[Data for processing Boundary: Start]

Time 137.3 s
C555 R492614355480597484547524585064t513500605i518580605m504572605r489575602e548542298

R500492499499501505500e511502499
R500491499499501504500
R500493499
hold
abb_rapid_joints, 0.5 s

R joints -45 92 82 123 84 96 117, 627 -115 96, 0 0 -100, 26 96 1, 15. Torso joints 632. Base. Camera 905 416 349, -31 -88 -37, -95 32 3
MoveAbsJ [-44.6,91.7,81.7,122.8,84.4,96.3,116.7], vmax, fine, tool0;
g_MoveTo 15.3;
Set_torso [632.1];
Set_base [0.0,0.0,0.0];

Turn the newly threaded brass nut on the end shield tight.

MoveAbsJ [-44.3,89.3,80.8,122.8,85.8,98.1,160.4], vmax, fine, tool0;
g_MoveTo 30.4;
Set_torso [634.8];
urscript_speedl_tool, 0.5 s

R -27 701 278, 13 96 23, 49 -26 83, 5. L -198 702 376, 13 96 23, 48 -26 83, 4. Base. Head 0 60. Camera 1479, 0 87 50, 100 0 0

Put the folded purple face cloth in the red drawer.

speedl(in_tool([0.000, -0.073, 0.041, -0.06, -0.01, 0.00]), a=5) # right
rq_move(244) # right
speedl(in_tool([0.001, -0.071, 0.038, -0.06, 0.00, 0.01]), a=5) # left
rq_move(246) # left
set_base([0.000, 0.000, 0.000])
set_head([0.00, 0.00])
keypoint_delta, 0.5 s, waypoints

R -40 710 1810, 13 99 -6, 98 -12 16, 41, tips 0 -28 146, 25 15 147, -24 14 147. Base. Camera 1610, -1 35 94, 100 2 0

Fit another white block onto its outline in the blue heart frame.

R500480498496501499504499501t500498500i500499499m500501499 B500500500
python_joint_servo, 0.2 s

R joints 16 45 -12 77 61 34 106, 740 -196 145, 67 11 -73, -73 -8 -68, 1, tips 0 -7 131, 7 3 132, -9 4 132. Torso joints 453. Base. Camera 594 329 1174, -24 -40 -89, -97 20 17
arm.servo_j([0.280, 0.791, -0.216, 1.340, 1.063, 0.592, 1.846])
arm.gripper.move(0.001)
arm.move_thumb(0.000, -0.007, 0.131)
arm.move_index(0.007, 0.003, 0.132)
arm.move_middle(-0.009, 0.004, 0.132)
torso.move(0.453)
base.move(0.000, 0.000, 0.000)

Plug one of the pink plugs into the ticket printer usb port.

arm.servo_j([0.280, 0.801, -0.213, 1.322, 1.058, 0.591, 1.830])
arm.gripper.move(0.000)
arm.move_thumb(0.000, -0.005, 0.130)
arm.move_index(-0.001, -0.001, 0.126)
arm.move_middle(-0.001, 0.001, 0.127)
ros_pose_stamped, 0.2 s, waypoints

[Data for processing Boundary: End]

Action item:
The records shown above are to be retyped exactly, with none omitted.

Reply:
Time 137.3 s
C555 R492614355480597484547524585064t513500605i518580605m504572605r489575602e548542298

R500492499499501505500e511502499
R500491499499501504500
R500493499
hold
abb_rapid_joints, 0.5 s

R joints -45 92 82 123 84 96 117, 627 -115 96, 0 0 -100, 26 96 1, 15. Torso joints 632. Base. Camera 905 416 349, -31 -88 -37, -95 32 3
MoveAbsJ [-44.6,91.7,81.7,122.8,84.4,96.3,116.7], vmax, fine, tool0;
g_MoveTo 15.3;
Set_torso [632.1];
Set_base [0.0,0.0,0.0];

Turn the newly threaded brass nut on the end shield tight.

MoveAbsJ [-44.3,89.3,80.8,122.8,85.8,98.1,160.4], vmax, fine, tool0;
g_MoveTo 30.4;
Set_torso [634.8];
urscript_speedl_tool, 0.5 s

R -27 701 278, 13 96 23, 49 -26 83, 5. L -198 702 376, 13 96 23, 48 -26 83, 4. Base. Head 0 60. Camera 1479, 0 87 50, 100 0 0

Put the folded purple face cloth in the red drawer.

speedl(in_tool([0.000, -0.073, 0.041, -0.06, -0.01, 0.00]), a=5) # right
rq_move(244) # right
speedl(in_tool([0.001, -0.071, 0.038, -0.06, 0.00, 0.01]), a=5) # left
rq_move(246) # left
set_base([0.000, 0.000, 0.000])
set_head([0.00, 0.00])
keypoint_delta, 0.5 s, waypoints

R -40 710 1810, 13 99 -6, 98 -12 16, 41, tips 0 -28 146, 25 15 147, -24 14 147. Base. Camera 1610, -1 35 94, 100 2 0

Fit another white block onto its outline in the blue heart frame.

R500480498496501499504499501t500498500i500499499m500501499 B500500500
python_joint_servo, 0.2 s

R joints 16 45 -12 77 61 34 106, 740 -196 145, 67 11 -73, -73 -8 -68, 1, tips 0 -7 131, 7 3 132, -9 4 132. Torso joints 453. Base. Camera 594 329 1174, -24 -40 -89, -97 20 17
arm.servo_j([0.280, 0.791, -0.216, 1.340, 1.063, 0.592, 1.846])
arm.gripper.move(0.001)
arm.move_thumb(0.000, -0.007, 0.131)
arm.move_index(0.007, 0.003, 0.132)
arm.move_middle(-0.009, 0.004, 0.132)
torso.move(0.453)
base.move(0.000, 0.000, 0.000)

Plug one of the pink plugs into the ticket printer usb port.

arm.servo_j([0.280, 0.801, -0.213, 1.322, 1.058, 0.591, 1.830])
arm.gripper.move(0.000)
arm.move_thumb(0.000, -0.005, 0.130)
arm.move_index(-0.001, -0.001, 0.126)
arm.move_middle(-0.001, 0.001, 0.127)
ros_pose_stamped, 0.2 s, waypoints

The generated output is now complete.